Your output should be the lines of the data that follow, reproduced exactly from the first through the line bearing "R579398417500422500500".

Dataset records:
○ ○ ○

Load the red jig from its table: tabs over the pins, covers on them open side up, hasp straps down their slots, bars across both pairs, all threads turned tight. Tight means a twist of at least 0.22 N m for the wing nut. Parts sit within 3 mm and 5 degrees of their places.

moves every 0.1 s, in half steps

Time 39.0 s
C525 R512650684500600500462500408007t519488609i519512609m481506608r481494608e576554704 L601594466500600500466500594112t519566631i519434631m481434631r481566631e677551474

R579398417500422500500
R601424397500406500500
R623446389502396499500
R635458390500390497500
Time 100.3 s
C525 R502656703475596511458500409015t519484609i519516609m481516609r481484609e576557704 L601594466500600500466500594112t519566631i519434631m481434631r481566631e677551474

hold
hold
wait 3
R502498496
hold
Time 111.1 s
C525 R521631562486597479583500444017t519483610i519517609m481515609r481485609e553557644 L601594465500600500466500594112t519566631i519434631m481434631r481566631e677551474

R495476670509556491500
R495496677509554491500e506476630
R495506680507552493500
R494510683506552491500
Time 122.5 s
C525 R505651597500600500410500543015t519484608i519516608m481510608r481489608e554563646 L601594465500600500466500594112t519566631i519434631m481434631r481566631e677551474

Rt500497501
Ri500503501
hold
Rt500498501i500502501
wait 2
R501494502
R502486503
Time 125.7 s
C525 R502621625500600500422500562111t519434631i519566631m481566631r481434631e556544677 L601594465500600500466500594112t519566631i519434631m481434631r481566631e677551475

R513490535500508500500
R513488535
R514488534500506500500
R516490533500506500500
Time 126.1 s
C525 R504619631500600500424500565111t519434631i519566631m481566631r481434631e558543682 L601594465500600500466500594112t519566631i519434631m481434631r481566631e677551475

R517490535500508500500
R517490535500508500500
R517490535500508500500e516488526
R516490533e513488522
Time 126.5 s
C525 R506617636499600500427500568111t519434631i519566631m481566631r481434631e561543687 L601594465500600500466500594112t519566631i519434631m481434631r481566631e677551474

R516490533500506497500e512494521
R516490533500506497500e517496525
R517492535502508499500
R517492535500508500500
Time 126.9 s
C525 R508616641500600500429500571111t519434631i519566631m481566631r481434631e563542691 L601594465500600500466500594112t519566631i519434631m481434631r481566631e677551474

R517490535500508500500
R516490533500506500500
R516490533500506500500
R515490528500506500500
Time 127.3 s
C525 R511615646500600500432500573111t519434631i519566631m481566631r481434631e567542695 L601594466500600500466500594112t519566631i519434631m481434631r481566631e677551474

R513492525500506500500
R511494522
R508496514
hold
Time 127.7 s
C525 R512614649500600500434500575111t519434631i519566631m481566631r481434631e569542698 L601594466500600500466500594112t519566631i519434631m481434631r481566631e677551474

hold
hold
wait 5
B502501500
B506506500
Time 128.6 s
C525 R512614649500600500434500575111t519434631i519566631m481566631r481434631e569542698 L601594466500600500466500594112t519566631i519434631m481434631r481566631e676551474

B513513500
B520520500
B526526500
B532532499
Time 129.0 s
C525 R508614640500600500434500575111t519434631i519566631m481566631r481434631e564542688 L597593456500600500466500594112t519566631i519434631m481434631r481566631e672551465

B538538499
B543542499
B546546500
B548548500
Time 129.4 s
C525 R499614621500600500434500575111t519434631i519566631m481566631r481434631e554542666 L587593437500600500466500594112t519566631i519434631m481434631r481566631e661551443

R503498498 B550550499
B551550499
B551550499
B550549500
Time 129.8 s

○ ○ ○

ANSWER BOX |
Load the red jig from its table: tabs over the pins, covers on them open side up, hasp straps down their slots, bars across both pairs, all threads turned tight. Tight means a twist of at least 0.22 N m for the wing nut. Parts sit within 3 mm and 5 degrees of their places.

moves every 0.1 s, in half steps

Time 39.0 s
C525 R512650684500600500462500408007t519488609i519512609m481506608r481494608e576554704 L601594466500600500466500594112t519566631i519434631m481434631r481566631e677551474

R579398417500422500500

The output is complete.